衛昔昭轉身要去正房,季青城卻對茗煙道:“你先下去。”語聲多了幾分冷意。
茗煙有心讓衛昔昭快些趕去,卻不敢違背季青城的意思,只得不甘地退出。
季青城問:“你打算怎麼應對?”
“沒打算,若說有,大概就是胡攪蠻纏去。”衛昔昭說的是實話。
“上不得檯面,卻也只得如此。”季青城站起身,愉悅笑道,“我同你一起。”
龍渄與他交情匪淺,他這麼做,也是想確保萬無一失。衛昔昭欣然點頭,卻還是應了一句,“侯爺這是信不過我麼?”
季青城打趣道:“怎麼會。你顛倒黑白的本事,我是由衷欽佩。”她能讓許樂芊和衛昔昀打在一起且能把責任撇的清清楚楚的事,他身邊的侍衛到今日還津津樂道。

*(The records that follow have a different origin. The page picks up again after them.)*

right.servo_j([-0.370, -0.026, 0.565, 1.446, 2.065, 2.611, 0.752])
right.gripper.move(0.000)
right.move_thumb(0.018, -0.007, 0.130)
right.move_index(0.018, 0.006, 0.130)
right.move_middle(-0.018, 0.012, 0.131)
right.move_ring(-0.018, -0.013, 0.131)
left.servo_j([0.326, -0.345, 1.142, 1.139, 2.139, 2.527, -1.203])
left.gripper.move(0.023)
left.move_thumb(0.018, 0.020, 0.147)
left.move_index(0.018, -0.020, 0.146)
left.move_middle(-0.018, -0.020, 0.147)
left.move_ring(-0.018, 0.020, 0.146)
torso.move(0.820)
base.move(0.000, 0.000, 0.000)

衛昔昭也不介意他語聲中的戲謔:“在侯爺眼裡,我是沒辦法做好人了。”
“好人有什麼好處?稍不留神,就會變成窩囊、任人欺辱之輩。”
衛昔昭認同之至。
到了正房,許樂芊一見季青城,忙斂起幸災樂禍的笑,羞赧地別轉臉。她的臉還未完全消腫,這時也實在沒想到季青城也會過來。與她相較,許樂瑩就顯得端莊得體,先是笑著施禮,又與衛昔昭客氣地寒暄兩句。
季青城徑自坐到客座。因為衛玄默的關係,只要在這府中,他就以客人或是晚輩自居。
衛昔昭看到被人強按著跪在地上、綁了雙臂塞住嘴的衛昔晽,心裡就動了怒,明眸流轉出鋒利光芒,環視眾人:“這是誰的主意?”
二姨娘忙起身答道:“是妾身和四小姐的意思。實在是因為三小姐言行粗魯,我們怕衝撞了太夫人……”
衛昔昭冷笑,“你們刻意選在這時候說出此事,還怕衝撞到誰麼?尋常人都把家醜不可外揚掛在嘴邊,你們卻生怕外人不知道家中是非!如今府裡是誰持家?你們刻意鬧到正房安的是什麼心?!事情還沒個結果,你們就敢對三小姐動手?依我看,就該先把你們懲戒一番!”之後看向兩名鉗制著衛昔晽的婆子,“三小姐也是你們能動的麼?是不是活夠了?!”
分外凌厲駭人的氣勢,兩名婆子為之驚恐,慌忙鬆開衛昔晽,跪在地上連聲告罪。
許氏溫聲道:“昔昭,先坐下。正事還沒查清,就先為這等小事動怒,實在是不值。”誰不明白,緊要關頭最缺少的就是時間,時間拖得越久,能想到的對策越周全。而現在很明顯,衛昔昭十分擅長轉移人的注意力,她才不會成全。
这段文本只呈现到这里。